1. D. Daniel presentó demanda de modificación de medidas definitivas contra la que fuera su esposa Dª Enma, con el fin de que en relación con su hijo Jacinto, nacido el NUM000 de 2001, se modifiquen las medidas establecidas en la sentencia de divorcio dictada por el juzgado de primera instancia e instrucción nº 1 de DIRECCION000 de 10 de noviembre de 2017, y, en su lugar, se acuerde, principalmente, la guarda y custodia compartida del hijo común por semanas alternas, mitad de las vacaciones, asunción de alimentos por cada progenitor del periodo de su custodia -sin perjuicio de que la demandada pudiera seguir administrando la ayuda pública que percibe- y pago de la mitad de los gastos extraordinarios; y, subsidiariamente, la ampliación de las visitas del padre para que pueda pernoctar con su hijo al menos dos días entre semana y la reducción de la pensión de alimentos a 400 euros mensuales.
2. La demandada y el Ministerio Fiscal formularon contestación a la demanda. La primera interesó la expresa desestimación de la demanda.
3. Con fecha 5 de abril de 2021 se dictó sentencia por el juzgado de primera instancia e instrucción nº 1 de DIRECCION000 de 5 de abril de 2021 en la que se acuerda desestimar íntegramente la demanda, con imposición de las costas procesales al actor.
En síntesis, estima el juez de instancia que no se ha justificado que el cambio en el régimen de custodia del hijo común, con DIRECCION001, vaya procurarle beneficio alguno y sí, al contrario, perjuicio por cambio de sus rutinas.
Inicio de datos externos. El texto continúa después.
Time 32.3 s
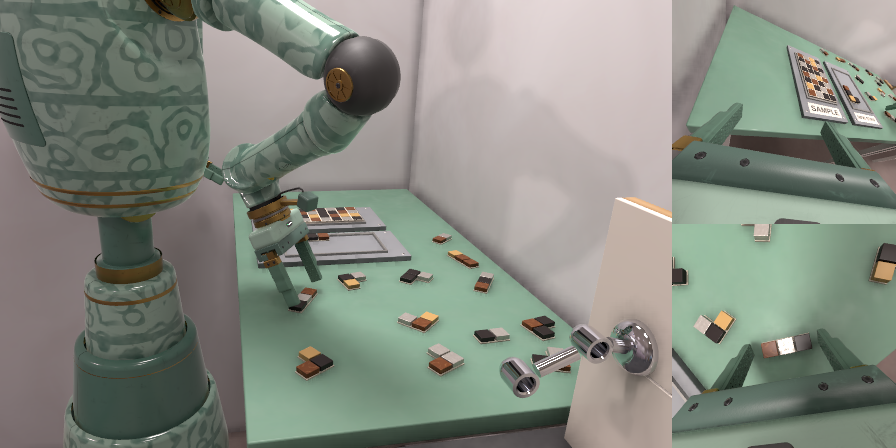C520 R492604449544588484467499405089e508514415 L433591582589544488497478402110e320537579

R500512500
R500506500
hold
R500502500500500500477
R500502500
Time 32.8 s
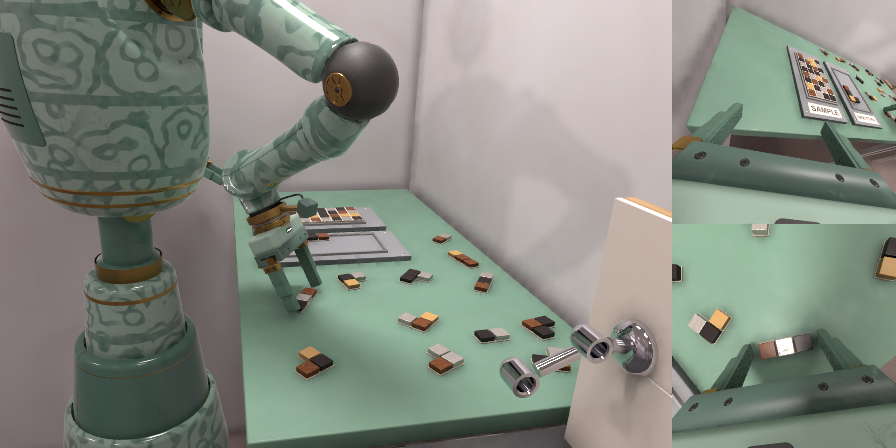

4. El demandante interpone recurso de apelación contra la sentencia indicando, inicialmente, que pudiera concurrir una causa de falta de interés legítimo en la continuación del proceso ( art. 413.3LEC ) por alcanzar el hijo común la mayoría de edad, en cuyo caso interesa que no se impongan las costas procesales del recurso; y, si así no fuera, denuncia el error cometido por el juez en la valoración de la prueba y en las conclusiones jurídicas que alcanza.
Interesa, en exclusiva, el establecimiento de la guardia y custodia compartida.
5. La demandada se opuso al recurso e interesó su desestimación.
6. Con fecha 26 de octubre de 2021 se dictó providencia otorgando audiencia sucesiva a las partes para que pudieran formular alegaciones relativas a la implicación al supuesto de la reforma introducida por la Ley 8/2021, de 2 de junio, por la que se reforma la legislación civil y procesal para el apoyo de las personas con discapacidad en el ejercicio de su capacidad jurídica.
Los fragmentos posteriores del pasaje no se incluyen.